Numéro 13 - Décembre 2022

On a longtemps jugé les chansons de geste à l’aune de la seule Chanson de Roland, pierre de touche de la « pureté » du genre épique, genre communautaire par excellence censé représenter l’opposition entre deux entités ethno-religieuses étanches. Or, depuis le regain d’intérêt dont a bénéficié l’épopée tardive durant les dernières décennies (Suard, 1980, 2003 ; Boutet, 1993, 2019 ; Roussel, 1998, 2018), cette vision monolithique a été nuancée et réexaminée. Tous les défauts dont les textes épiques de deuxième ou troisième génération avaient été auparavant taxés tendent à présent à être considérés comme des atouts : autant les critiques de l’école romantique déploraient le mélange des genres, synonyme pour eux de « déclin, dégénérescence, abâtardissement, décadence » (Roussel, 2018, p. 13), autant la critique moderne souligne la plasticité de l’épopée, genre ouvert à de multiples influences, et qui puise aussi en lui-même les ressources lui permettant de déployer toute sa richesse sur le plan générique et thématique, comme le montre Philippe Haugeard dans son article. Cette tendance au mélange des genres pointe déjà dans des textes très anciens. Les œuvres postérieures ne font que puiser de manière plus systématique à un répertoire de motifs narratifs disparates et variés, souvent d’origine folklorique, qui ont nourri l’imaginaire épique depuis ses commencements, mais tout aussi délicats à cerner, comme en témoigne l’étude de Girbert de Metz proposée par Gauthier Grüber, dont les subdivisions et épisodes fonctionnent comme autant de « frontières internes » au texte.
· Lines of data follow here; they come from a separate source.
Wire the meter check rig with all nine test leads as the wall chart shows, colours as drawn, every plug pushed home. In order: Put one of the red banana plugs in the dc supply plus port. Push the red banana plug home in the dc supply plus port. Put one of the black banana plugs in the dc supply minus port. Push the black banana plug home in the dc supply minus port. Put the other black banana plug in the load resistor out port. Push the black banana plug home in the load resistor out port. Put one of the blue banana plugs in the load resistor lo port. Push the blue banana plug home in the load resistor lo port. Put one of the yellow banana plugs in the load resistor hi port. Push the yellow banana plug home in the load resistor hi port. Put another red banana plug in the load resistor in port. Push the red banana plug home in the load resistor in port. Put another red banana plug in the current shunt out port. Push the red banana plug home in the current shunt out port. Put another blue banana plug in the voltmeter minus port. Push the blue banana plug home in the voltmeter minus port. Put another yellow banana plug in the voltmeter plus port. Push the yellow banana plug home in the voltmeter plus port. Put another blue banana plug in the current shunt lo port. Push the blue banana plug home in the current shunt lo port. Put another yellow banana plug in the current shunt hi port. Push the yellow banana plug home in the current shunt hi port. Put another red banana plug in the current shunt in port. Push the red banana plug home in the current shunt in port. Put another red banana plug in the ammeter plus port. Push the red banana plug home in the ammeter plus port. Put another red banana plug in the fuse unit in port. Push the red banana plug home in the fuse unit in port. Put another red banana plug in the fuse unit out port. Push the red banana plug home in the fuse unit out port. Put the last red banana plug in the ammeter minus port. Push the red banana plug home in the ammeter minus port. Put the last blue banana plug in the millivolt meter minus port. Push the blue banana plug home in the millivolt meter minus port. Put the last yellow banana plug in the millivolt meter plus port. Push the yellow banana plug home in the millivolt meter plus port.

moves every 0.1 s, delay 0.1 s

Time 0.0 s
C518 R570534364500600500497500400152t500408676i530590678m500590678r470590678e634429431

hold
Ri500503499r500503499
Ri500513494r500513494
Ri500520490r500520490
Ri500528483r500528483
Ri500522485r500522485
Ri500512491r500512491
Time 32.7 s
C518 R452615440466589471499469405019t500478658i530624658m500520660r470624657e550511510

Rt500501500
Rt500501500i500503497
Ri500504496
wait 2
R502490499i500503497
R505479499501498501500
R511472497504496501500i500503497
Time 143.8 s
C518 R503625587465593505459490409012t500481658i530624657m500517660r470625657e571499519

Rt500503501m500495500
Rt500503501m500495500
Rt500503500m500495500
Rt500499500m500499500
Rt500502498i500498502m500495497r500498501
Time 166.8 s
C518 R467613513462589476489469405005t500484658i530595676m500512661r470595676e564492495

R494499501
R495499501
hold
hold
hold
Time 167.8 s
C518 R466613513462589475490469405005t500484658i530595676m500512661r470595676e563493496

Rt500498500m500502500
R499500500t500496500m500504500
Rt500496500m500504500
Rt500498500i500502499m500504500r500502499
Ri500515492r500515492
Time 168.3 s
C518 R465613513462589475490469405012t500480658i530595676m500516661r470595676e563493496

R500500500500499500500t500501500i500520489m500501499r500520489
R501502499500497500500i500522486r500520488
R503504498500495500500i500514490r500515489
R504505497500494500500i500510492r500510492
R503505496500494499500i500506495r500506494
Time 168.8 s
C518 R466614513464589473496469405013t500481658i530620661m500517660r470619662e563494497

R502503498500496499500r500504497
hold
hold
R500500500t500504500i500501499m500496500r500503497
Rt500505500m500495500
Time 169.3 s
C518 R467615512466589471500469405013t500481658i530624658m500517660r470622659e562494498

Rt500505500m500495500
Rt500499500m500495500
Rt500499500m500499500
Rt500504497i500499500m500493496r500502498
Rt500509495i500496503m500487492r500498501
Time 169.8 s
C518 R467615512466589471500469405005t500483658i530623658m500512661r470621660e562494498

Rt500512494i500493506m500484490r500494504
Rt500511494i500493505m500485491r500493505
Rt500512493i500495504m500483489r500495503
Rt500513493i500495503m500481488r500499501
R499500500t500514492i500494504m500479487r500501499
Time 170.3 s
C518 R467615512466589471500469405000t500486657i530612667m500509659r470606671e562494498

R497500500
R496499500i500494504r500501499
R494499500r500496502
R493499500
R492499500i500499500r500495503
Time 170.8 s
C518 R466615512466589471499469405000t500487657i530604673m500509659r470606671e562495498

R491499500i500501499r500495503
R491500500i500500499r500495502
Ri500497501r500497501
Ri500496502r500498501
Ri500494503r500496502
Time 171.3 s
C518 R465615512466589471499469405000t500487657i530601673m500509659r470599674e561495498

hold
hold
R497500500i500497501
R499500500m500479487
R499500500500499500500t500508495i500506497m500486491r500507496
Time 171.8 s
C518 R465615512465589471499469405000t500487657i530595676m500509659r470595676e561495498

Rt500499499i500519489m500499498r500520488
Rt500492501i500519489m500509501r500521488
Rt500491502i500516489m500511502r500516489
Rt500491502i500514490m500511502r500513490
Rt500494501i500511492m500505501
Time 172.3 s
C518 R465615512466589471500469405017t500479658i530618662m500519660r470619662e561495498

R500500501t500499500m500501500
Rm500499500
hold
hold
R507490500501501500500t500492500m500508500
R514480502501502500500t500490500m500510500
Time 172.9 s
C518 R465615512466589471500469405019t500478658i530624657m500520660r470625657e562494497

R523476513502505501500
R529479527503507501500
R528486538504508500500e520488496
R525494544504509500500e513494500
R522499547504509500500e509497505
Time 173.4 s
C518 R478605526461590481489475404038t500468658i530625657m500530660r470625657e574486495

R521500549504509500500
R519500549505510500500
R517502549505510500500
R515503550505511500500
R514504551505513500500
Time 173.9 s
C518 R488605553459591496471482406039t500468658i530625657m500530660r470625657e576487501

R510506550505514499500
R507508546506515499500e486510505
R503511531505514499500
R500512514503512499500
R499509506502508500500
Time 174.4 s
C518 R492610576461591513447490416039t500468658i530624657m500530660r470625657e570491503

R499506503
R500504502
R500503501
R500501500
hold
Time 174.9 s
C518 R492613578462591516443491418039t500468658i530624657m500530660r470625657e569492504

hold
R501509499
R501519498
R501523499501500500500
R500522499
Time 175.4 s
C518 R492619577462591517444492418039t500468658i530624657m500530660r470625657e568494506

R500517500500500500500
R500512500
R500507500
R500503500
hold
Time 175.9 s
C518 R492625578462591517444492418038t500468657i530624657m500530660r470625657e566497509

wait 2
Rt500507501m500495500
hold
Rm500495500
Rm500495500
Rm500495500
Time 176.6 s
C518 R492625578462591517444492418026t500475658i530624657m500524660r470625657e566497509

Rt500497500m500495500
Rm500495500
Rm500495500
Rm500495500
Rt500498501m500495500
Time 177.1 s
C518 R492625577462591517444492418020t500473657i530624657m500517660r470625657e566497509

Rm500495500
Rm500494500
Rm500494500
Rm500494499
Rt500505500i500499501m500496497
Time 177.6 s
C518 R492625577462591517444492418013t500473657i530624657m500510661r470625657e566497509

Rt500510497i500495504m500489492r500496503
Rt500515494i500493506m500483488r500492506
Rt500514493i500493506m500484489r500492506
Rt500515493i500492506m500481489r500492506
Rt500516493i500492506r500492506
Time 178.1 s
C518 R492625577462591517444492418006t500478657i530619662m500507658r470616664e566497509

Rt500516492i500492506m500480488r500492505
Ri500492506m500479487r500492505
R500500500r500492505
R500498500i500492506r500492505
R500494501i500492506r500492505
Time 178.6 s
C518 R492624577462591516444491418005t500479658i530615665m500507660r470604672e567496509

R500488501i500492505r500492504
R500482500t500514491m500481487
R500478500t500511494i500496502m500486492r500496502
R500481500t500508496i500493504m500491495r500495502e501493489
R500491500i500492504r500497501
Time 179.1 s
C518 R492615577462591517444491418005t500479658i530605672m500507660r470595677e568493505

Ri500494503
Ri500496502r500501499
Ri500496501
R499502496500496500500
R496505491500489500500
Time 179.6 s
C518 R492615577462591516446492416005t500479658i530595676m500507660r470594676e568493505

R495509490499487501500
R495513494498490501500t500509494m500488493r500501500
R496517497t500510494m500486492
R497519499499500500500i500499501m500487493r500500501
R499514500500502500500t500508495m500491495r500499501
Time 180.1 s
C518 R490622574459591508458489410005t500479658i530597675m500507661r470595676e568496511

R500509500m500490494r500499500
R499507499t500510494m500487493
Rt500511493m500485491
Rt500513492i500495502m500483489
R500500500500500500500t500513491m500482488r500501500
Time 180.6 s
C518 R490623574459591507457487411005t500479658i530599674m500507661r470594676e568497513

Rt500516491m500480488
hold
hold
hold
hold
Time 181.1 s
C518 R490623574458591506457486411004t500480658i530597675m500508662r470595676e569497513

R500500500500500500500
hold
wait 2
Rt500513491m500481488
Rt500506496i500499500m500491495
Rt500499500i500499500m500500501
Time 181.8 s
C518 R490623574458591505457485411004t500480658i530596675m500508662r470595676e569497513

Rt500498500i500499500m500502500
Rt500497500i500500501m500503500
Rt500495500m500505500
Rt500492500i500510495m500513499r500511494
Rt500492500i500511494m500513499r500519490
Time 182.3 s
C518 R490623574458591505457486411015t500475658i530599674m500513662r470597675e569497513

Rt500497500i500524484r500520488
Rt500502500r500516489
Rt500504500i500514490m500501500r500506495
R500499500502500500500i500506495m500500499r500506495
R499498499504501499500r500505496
Une circulation constante a existé au Moyen Âge entre les différents genres littéraires narratifs (Payen, 1984, p. 199), l’épopée elle-même ayant abondamment circulé en Europe par le biais d’adaptations, de traductions, ou de mises en proses, comme le montrent les contributions de Justine Dockx et d’Aurore Dericq Facchinetti. Des avatars se rencontrent également dans d’autres cultures, à l’instar du cantar espagnol ou du cantare italien, en passant par la saga norroise, ou la Sage allemande – que Peter Andersen analyse ici à travers la plus célèbre d’entre elles, la Chanson des Nibelungen. Si la romanistique et ses figures les plus éminentes, telles que Erich Auerbach ou Ernst Robert Curtius, ont étudié les éléments narratifs communs et les topoï partagés, les prologues des œuvres constituent tout spécialement des lieux privilégiés où se tisse le dialogue intertextuel, comme le montre bien Gianfelice Peron dans sa contribution. Au-delà des frontières géographiques, linguistiques et génériques, une littérature européenne médiévale a donc bel et bien existé, non pas entendue comme territoire délimité par des frontières, mais comme espace sémiotique commun, ou « sémiosphère » (Lotman, 1999).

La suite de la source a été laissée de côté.